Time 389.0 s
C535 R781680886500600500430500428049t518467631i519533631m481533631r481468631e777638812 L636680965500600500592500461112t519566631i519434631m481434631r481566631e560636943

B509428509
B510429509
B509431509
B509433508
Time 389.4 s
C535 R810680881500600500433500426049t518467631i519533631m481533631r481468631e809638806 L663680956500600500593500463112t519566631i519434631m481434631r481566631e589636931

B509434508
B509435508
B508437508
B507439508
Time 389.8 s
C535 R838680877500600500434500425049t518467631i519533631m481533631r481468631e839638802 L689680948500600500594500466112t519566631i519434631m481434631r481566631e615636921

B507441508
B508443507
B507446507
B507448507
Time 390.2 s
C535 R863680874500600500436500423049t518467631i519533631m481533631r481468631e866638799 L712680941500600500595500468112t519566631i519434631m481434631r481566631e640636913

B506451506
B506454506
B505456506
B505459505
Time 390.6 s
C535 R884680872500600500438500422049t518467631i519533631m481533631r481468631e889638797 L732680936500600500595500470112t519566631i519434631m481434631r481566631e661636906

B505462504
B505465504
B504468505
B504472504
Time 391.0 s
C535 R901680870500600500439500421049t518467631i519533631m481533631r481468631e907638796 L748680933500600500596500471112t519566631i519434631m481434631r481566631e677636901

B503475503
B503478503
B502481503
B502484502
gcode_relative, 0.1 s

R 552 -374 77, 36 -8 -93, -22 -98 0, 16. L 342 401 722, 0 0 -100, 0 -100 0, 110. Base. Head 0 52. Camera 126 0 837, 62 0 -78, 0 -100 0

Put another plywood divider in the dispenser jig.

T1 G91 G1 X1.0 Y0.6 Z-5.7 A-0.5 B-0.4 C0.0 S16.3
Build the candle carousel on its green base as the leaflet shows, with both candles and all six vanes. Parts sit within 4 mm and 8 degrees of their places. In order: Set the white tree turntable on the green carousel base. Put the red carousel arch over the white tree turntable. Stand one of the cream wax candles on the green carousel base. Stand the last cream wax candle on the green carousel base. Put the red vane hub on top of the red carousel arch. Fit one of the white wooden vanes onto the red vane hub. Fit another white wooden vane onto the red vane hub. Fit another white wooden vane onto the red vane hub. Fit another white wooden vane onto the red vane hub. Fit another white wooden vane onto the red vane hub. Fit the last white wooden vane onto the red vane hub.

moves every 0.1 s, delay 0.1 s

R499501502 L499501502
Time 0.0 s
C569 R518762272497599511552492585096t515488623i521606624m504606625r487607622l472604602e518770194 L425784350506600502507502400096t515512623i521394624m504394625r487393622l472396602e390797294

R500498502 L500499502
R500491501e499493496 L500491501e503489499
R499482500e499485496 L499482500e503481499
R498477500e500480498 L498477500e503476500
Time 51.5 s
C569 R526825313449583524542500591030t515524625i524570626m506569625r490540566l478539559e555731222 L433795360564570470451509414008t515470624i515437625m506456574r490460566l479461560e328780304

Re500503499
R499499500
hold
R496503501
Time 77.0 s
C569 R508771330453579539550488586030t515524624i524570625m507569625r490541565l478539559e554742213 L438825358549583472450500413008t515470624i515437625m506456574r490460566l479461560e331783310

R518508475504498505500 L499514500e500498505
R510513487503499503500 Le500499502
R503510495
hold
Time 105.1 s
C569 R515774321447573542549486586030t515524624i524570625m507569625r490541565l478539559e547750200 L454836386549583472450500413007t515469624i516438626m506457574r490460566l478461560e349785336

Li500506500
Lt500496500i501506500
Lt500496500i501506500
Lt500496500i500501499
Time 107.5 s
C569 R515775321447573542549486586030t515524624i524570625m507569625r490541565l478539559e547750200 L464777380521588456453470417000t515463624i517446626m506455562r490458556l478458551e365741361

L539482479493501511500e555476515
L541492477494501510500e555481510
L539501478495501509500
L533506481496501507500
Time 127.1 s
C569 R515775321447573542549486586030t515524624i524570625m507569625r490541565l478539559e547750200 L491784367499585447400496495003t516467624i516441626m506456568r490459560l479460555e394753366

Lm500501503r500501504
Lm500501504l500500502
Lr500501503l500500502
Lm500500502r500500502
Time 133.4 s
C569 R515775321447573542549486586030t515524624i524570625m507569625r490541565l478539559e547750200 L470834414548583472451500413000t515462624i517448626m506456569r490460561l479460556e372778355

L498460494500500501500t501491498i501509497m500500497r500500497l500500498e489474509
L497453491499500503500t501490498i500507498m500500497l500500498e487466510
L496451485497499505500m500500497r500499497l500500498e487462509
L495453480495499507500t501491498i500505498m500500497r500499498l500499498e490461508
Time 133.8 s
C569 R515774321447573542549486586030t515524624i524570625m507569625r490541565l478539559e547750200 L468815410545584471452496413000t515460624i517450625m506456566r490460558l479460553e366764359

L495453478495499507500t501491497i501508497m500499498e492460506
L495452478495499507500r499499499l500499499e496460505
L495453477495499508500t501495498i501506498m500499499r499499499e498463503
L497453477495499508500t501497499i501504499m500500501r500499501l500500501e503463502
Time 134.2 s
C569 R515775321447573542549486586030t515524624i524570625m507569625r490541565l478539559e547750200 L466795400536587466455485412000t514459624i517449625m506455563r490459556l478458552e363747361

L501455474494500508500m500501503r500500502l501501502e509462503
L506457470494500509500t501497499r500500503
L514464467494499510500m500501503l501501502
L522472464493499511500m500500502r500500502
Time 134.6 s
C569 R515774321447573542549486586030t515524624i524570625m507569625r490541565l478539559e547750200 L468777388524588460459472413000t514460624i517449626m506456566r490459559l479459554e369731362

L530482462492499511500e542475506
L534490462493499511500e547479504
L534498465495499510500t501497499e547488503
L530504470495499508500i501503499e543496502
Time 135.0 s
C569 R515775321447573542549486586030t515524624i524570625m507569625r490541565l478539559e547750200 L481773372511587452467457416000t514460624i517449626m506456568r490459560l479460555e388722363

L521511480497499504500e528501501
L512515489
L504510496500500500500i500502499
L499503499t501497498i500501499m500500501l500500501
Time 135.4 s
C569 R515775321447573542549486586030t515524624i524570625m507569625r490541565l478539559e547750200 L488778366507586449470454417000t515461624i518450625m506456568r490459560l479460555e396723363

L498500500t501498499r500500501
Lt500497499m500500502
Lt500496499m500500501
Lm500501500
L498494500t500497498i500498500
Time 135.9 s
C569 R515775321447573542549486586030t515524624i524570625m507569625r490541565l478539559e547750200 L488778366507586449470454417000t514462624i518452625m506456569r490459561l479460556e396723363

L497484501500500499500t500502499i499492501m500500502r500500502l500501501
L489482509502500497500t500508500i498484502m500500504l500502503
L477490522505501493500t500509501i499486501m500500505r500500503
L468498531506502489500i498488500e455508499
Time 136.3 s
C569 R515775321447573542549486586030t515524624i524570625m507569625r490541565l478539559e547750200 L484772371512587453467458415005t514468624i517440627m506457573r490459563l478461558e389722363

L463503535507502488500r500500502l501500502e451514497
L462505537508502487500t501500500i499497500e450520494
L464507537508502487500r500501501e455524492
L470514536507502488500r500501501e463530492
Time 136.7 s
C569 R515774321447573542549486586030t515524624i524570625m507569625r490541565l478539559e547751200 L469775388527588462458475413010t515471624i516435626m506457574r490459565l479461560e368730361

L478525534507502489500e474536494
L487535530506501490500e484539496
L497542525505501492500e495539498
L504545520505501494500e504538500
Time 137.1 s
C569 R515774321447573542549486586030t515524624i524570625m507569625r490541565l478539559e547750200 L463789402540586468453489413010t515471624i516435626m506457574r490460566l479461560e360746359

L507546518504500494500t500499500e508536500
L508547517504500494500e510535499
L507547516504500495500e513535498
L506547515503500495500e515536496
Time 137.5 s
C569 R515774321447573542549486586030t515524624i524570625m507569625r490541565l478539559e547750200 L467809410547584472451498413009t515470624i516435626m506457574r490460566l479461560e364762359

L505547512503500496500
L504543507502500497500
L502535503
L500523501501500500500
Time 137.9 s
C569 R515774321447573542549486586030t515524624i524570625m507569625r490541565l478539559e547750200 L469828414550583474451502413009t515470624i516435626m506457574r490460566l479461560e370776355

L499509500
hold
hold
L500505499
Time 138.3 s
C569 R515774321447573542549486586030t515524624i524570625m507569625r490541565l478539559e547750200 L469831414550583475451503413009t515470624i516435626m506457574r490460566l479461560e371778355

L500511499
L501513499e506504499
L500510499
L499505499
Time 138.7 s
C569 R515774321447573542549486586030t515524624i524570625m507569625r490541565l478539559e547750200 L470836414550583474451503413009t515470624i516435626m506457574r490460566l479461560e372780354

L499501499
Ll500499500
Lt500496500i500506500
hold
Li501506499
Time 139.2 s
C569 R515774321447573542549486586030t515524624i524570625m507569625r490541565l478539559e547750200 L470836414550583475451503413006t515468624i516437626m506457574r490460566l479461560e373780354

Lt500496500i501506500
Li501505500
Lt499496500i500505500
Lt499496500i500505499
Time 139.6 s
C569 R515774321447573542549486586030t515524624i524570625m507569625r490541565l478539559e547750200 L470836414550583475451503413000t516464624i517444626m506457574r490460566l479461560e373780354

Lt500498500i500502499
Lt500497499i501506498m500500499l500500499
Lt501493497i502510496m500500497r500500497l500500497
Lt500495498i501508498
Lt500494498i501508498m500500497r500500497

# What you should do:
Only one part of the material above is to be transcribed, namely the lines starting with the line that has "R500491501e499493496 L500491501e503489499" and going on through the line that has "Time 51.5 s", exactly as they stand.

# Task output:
R500491501e499493496 L500491501e503489499
R499482500e499485496 L499482500e503481499
R498477500e500480498 L498477500e503476500
Time 51.5 s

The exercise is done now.